ジェラルド・アルキミン次期副大統領は10日、政権移行担当スタッフの新メンバーを発表した。新メンバーにはルーラ、ジウマ政権で財務相を務めたギド・マンテガ氏や、2018年に殺害され、国際的に波紋を広げたリオ市議の故マリエレ・フランコ氏の実妹アニエレ・フランコ氏が指名され、注目を集めている。10、11日付現地紙、サイトが報じている。
10日に発表されたメンバーは36人で、「通信」「人権」「人種的平等」「企画・予算編成・管理」「商工サービス・零細企業」「女性」の6分野の移行作業に加わる。
通信ではルーラ政権で企画相、ジウマ政権で通信相を務めたパウロ・ベルナルド氏ら4人、人権ではジウマ政権の人権相のマリオ・ド・ロザリオ氏ら7人が選ばれた。
ベルナルド氏はラヴァ・ジャット作戦で、収賄容疑で逮捕されていたが、2018年に最高裁から容疑を解かれた。ロザリオ氏は下議だった2003年、同じく下議だった現在のボルソナロ大統領と口論し、ボルソナロ氏から「レイプの値打ちもない女」との暴言を吐かれたことがある。
人種平等はジウマ政権下で人権・人種平等相を務めたニウマ・リノ・ゴメス氏ら7人、企画・予算編成・管理がマンテガ氏ら4人、商工サービス・零細企業がリオ州議会議長のアンドレ・セシリアーノ氏ら8人、女性がアニエレ氏や、イタイプ水力発電所の元理事でルーラ氏の妻のジャンジャ氏の友人でもあるマリア・エレナ・グアレジ氏らを含む6人となっている。
この中でとりわけ物議を醸したのがマンテガ氏の指名だ。同氏はルーラ政権の2003〜04年に企画相、同じくルーラ政権の2006〜10年、ジウマ政権の2011〜14年に財務相を務めた人物だが、ジウマ政権時にペダラーダ(粉飾会計)を行い、財政悪化を招いたとされ、評価を下げていた。
10日、サンパウロ証券取引所(B3)ではサンパウロ平均株価指数(Ibovespa)が3・7%も暴落し、1ドルが4・08%上がって5・40レアルになるなど、次期ルーラ政権に対する市場からの強い反発が起こった。その理由はルーラ氏がこの日、歳出上限法を無視した発言を、移行作業の現場であるブラジリアのブラジル銀行文化センターで行ったことにあるが、マンテガ氏の指名に市場が反発したことも理由に挙げられている。この件に関して、ルーラ氏は「市場がここまで我々の言動に神経質になるのを見るのははじめてだ」と語っている。

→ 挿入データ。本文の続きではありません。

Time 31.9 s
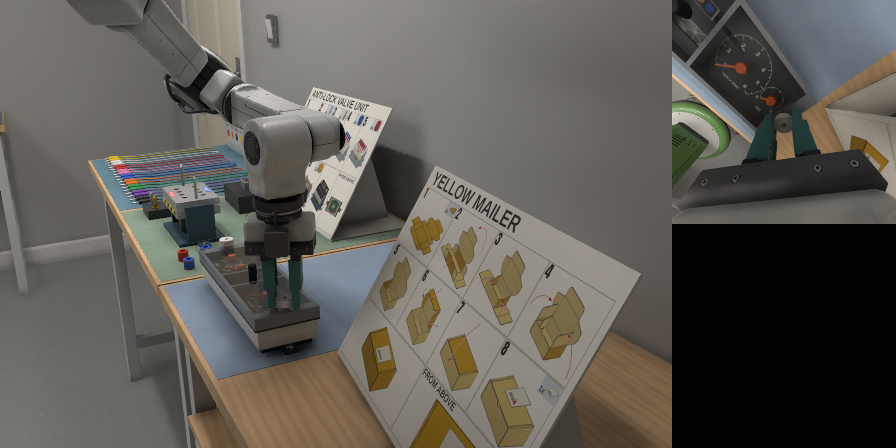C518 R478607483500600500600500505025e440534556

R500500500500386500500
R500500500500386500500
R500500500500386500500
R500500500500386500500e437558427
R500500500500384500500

アニエレ氏は、人種と性の平等の闘士として知られ、リオ市のミリシアに殺害されたことで平等を求める社会的弱者の象徴的存在となったマリエレ氏の遺志を引き継ぐ形となった。現在はマリエレ・フランコ財団の会長でマリエレ氏に宛てた手記のベストセラー作家でもあり、「大変な仕事だが、すべての女性のために戦いたい」と抱負を語っている。